17 patients (mean age 35 y, 71% men) who were in good health and fulfilled DSM-III-R criteria for opioid dependence. Exclusion criteria were pregnancy, active psychosis, manic depressive illness, or serious medical illness (eg, liver or cardiovascular disease). 88% of patients completed the study.
Patients received a maintenance dose of sublingual liquid BUP, 4 mg/70 kg daily (n=6) or 8 mg/70 kg daily (n=9), for 10 days. After the 10 days, patients received in a random order, each of the 3 dosing regimens: daily maintenance dose, triple every third day dosing, and quintuple every fifth day dosing. The daily dosing regimen was in effect for 5 days, and the other 2 regimens were in effect for 3 repetitions of each regimen.
Main outcome measures
Signs of opioid withdrawal (based on Addiction Research Center withdrawal scales), agonist activity assessed by observers, and computerised versions of the adjective rating scale (ARS) of withdrawal and drug symptoms, visual analogue scales (VAS), and the Addiction Research Center Inventory (ARCI) short form were completed by participants prior to receiving medication.

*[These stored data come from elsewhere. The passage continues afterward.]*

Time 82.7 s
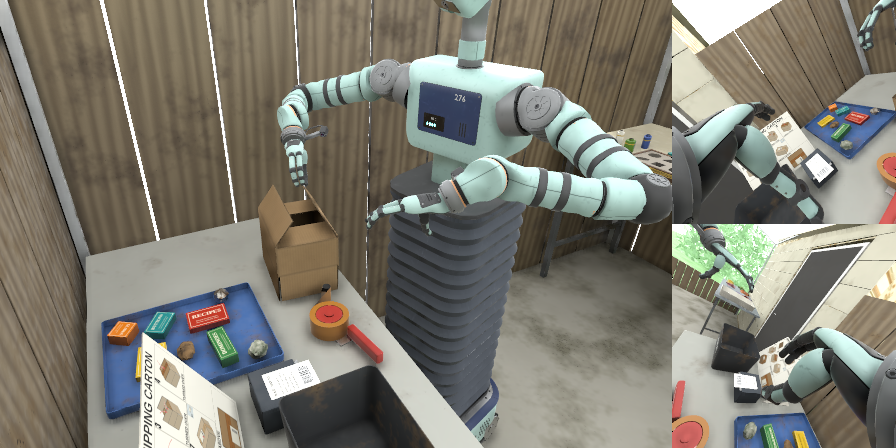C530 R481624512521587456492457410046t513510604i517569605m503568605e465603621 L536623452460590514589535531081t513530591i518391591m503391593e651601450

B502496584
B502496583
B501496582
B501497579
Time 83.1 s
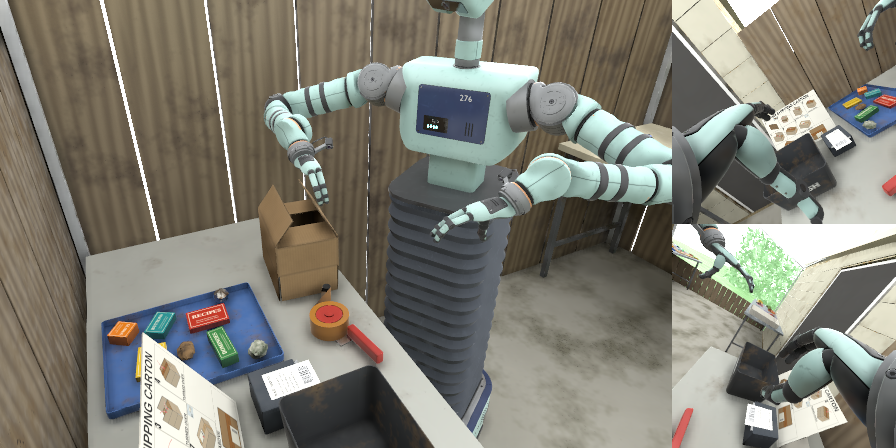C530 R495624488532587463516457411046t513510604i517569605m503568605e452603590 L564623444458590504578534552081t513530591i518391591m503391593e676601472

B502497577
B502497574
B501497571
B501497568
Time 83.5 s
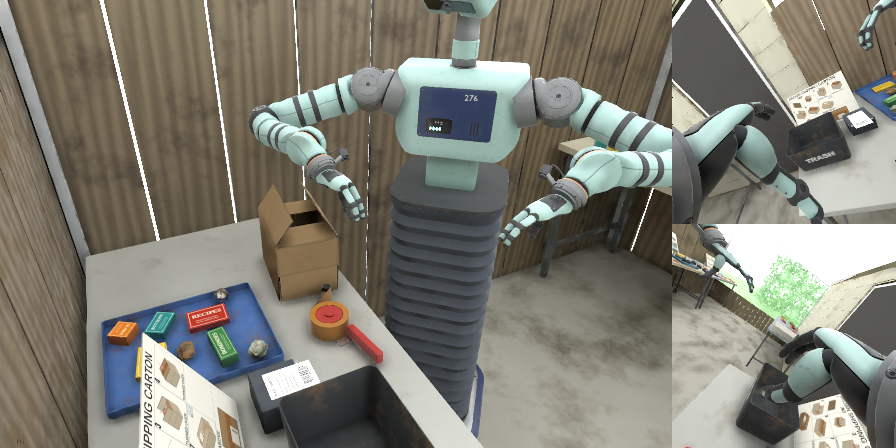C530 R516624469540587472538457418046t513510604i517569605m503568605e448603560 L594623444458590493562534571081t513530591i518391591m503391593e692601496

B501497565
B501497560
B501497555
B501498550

Withdrawal scores and VAS “sick” scores increased whereas VAS “drug” and VAS “high” scores decreased during both of the less frequent dosing regimens (table). In addition, in the every fifth day dosing regimen, scores of sedation and dysphoria were increased whereas scores of euphoria, stimulation and VAS “good” were reduced compared with the daily dosing regimen (table).
In patients with opioid dependence, quintuple the daily maintenance dose of buprenorphine given every 5 days was associated with more withdrawal symptoms and other negative effects than the daily maintenance dose.
This study by Petry et al provides information for clinicians regarding the maximal interdose interval of BUP for the treatment of opioid addiction. The study showed the maximum interval to be <5 days when 5 times the daily maintenance dose was given. A number of factors will influence the degree to which less than daily dosing of BUP will be used in clinical practice. These include the patient's response and acceptance, and the clinicians' willingness and ability to prescribe take home medication doses (which in many cases could obviate the need for or advantages of less than daily dosing).
The greatest potential for less than daily dosing is likely to be for individuals for whom take home dosing is not feasible. Patients who may be inclined to abuse or divert their prescribed medication may receive BUP on an every third day schedule (as in the present study), or twice weekly (as shown in previous studies by this research group ).1 As noted by Petry et al, BUP and BUP/naloxone sublingual tablets have been developed, and are the BUP dosage forms that are (or will be, as more jurisdictions approve them) used for the treatment of opioid addiction. A recent study reported that 3 times weekly dosing with BUP/naloxone sublingual tablets was associated with good patient acceptability,2 and provides encouragement that data obtained from studies evaluating less than daily dosing with the BUP sublingual solution will be clinically relevant. However, the use of the BUP/naloxone combination may itself decrease the abuse liability of BUP and therefore decrease the need for less than daily dosing.
Whether long term studies or clinical experience will confirm the utility of less than daily dosing has yet to be determined. This consideration will be particularly important in patient groups on higher daily BUP dosages (ie, >8 mg/d of the sublingual solution or its equivalent), and in those who are not rewarded for remaining opioid abstinent (as they were in the present study).